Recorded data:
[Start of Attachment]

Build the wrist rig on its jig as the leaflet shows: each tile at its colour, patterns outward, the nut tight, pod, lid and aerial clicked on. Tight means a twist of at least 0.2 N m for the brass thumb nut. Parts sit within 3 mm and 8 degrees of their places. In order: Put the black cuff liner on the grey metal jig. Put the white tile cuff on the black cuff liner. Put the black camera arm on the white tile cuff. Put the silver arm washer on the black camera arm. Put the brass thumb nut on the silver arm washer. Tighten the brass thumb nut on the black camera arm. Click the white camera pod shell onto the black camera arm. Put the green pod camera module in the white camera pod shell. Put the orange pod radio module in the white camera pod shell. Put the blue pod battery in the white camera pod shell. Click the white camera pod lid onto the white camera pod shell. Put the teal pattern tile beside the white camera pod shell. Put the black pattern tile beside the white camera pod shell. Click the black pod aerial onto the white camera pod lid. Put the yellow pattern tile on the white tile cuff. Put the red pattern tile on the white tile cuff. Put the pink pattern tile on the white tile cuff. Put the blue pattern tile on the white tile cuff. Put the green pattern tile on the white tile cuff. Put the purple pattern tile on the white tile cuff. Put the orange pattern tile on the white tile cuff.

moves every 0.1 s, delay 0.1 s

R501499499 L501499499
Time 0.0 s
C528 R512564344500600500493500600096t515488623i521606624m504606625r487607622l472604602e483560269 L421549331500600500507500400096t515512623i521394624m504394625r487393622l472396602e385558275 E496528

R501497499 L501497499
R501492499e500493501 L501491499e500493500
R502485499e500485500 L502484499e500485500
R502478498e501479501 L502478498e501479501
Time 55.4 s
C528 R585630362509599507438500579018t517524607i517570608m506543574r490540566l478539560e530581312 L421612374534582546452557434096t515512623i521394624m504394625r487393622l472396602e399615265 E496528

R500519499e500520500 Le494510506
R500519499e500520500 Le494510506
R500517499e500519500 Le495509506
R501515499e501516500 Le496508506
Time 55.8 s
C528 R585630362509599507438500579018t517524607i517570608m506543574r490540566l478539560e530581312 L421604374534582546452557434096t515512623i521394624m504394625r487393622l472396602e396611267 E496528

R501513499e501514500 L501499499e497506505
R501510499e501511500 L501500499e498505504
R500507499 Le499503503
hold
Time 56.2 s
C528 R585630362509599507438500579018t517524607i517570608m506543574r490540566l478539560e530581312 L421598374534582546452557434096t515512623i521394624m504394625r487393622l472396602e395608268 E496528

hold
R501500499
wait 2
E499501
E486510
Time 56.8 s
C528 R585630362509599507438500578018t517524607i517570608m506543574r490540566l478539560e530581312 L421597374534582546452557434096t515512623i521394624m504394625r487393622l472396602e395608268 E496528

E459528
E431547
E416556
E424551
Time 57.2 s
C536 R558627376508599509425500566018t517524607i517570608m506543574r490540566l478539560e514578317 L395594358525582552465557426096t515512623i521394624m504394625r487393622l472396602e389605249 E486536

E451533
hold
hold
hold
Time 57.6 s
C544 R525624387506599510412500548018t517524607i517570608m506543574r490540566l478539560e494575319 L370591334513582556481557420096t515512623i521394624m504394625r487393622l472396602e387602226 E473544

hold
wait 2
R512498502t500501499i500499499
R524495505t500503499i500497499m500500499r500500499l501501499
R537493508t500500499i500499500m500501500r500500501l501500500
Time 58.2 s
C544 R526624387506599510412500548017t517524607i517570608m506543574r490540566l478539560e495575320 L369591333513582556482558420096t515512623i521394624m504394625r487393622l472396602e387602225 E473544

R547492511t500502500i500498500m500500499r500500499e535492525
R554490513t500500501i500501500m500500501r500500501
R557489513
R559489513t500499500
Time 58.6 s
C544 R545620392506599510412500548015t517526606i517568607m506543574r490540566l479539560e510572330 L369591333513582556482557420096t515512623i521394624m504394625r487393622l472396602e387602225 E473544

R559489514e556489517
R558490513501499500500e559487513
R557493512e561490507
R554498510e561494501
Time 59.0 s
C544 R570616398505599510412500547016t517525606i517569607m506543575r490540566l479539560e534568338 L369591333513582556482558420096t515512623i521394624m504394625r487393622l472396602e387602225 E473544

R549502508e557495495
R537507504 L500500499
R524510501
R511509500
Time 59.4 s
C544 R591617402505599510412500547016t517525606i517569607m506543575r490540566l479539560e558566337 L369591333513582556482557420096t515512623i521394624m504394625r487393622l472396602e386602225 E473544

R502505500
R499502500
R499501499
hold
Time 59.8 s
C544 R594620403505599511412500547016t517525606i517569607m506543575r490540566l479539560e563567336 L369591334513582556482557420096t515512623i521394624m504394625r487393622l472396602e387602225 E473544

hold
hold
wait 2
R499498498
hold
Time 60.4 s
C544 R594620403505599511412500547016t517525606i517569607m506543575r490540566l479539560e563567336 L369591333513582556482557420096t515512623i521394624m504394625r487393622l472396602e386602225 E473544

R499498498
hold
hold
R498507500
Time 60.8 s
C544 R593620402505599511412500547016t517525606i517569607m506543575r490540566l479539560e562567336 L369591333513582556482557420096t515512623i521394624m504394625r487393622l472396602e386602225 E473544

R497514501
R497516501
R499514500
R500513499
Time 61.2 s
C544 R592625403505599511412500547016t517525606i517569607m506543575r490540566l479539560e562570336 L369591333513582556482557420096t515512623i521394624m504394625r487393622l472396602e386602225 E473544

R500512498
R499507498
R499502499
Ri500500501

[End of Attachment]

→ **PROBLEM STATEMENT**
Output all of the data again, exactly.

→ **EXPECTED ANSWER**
Build the wrist rig on its jig as the leaflet shows: each tile at its colour, patterns outward, the nut tight, pod, lid and aerial clicked on. Tight means a twist of at least 0.2 N m for the brass thumb nut. Parts sit within 3 mm and 8 degrees of their places. In order: Put the black cuff liner on the grey metal jig. Put the white tile cuff on the black cuff liner. Put the black camera arm on the white tile cuff. Put the silver arm washer on the black camera arm. Put the brass thumb nut on the silver arm washer. Tighten the brass thumb nut on the black camera arm. Click the white camera pod shell onto the black camera arm. Put the green pod camera module in the white camera pod shell. Put the orange pod radio module in the white camera pod shell. Put the blue pod battery in the white camera pod shell. Click the white camera pod lid onto the white camera pod shell. Put the teal pattern tile beside the white camera pod shell. Put the black pattern tile beside the white camera pod shell. Click the black pod aerial onto the white camera pod lid. Put the yellow pattern tile on the white tile cuff. Put the red pattern tile on the white tile cuff. Put the pink pattern tile on the white tile cuff. Put the blue pattern tile on the white tile cuff. Put the green pattern tile on the white tile cuff. Put the purple pattern tile on the white tile cuff. Put the orange pattern tile on the white tile cuff.

moves every 0.1 s, delay 0.1 s

R501499499 L501499499
Time 0.0 s
C528 R512564344500600500493500600096t515488623i521606624m504606625r487607622l472604602e483560269 L421549331500600500507500400096t515512623i521394624m504394625r487393622l472396602e385558275 E496528

R501497499 L501497499
R501492499e500493501 L501491499e500493500
R502485499e500485500 L502484499e500485500
R502478498e501479501 L502478498e501479501
Time 55.4 s
C528 R585630362509599507438500579018t517524607i517570608m506543574r490540566l478539560e530581312 L421612374534582546452557434096t515512623i521394624m504394625r487393622l472396602e399615265 E496528

R500519499e500520500 Le494510506
R500519499e500520500 Le494510506
R500517499e500519500 Le495509506
R501515499e501516500 Le496508506
Time 55.8 s
C528 R585630362509599507438500579018t517524607i517570608m506543574r490540566l478539560e530581312 L421604374534582546452557434096t515512623i521394624m504394625r487393622l472396602e396611267 E496528

R501513499e501514500 L501499499e497506505
R501510499e501511500 L501500499e498505504
R500507499 Le499503503
hold
Time 56.2 s
C528 R585630362509599507438500579018t517524607i517570608m506543574r490540566l478539560e530581312 L421598374534582546452557434096t515512623i521394624m504394625r487393622l472396602e395608268 E496528

hold
R501500499
wait 2
E499501
E486510
Time 56.8 s
C528 R585630362509599507438500578018t517524607i517570608m506543574r490540566l478539560e530581312 L421597374534582546452557434096t515512623i521394624m504394625r487393622l472396602e395608268 E496528

E459528
E431547
E416556
E424551
Time 57.2 s
C536 R558627376508599509425500566018t517524607i517570608m506543574r490540566l478539560e514578317 L395594358525582552465557426096t515512623i521394624m504394625r487393622l472396602e389605249 E486536

E451533
hold
hold
hold
Time 57.6 s
C544 R525624387506599510412500548018t517524607i517570608m506543574r490540566l478539560e494575319 L370591334513582556481557420096t515512623i521394624m504394625r487393622l472396602e387602226 E473544

hold
wait 2
R512498502t500501499i500499499
R524495505t500503499i500497499m500500499r500500499l501501499
R537493508t500500499i500499500m500501500r500500501l501500500
Time 58.2 s
C544 R526624387506599510412500548017t517524607i517570608m506543574r490540566l478539560e495575320 L369591333513582556482558420096t515512623i521394624m504394625r487393622l472396602e387602225 E473544

R547492511t500502500i500498500m500500499r500500499e535492525
R554490513t500500501i500501500m500500501r500500501
R557489513
R559489513t500499500
Time 58.6 s
C544 R545620392506599510412500548015t517526606i517568607m506543574r490540566l479539560e510572330 L369591333513582556482557420096t515512623i521394624m504394625r487393622l472396602e387602225 E473544

R559489514e556489517
R558490513501499500500e559487513
R557493512e561490507
R554498510e561494501
Time 59.0 s
C544 R570616398505599510412500547016t517525606i517569607m506543575r490540566l479539560e534568338 L369591333513582556482558420096t515512623i521394624m504394625r487393622l472396602e387602225 E473544

R549502508e557495495
R537507504 L500500499
R524510501
R511509500
Time 59.4 s
C544 R591617402505599510412500547016t517525606i517569607m506543575r490540566l479539560e558566337 L369591333513582556482557420096t515512623i521394624m504394625r487393622l472396602e386602225 E473544

R502505500
R499502500
R499501499
hold
Time 59.8 s
C544 R594620403505599511412500547016t517525606i517569607m506543575r490540566l479539560e563567336 L369591334513582556482557420096t515512623i521394624m504394625r487393622l472396602e387602225 E473544

hold
hold
wait 2
R499498498
hold
Time 60.4 s
C544 R594620403505599511412500547016t517525606i517569607m506543575r490540566l479539560e563567336 L369591333513582556482557420096t515512623i521394624m504394625r487393622l472396602e386602225 E473544

R499498498
hold
hold
R498507500
Time 60.8 s
C544 R593620402505599511412500547016t517525606i517569607m506543575r490540566l479539560e562567336 L369591333513582556482557420096t515512623i521394624m504394625r487393622l472396602e386602225 E473544

R497514501
R497516501
R499514500
R500513499
Time 61.2 s
C544 R592625403505599511412500547016t517525606i517569607m506543575r490540566l479539560e562570336 L369591333513582556482557420096t515512623i521394624m504394625r487393622l472396602e386602225 E473544

R500512498
R499507498
R499502499
Ri500500501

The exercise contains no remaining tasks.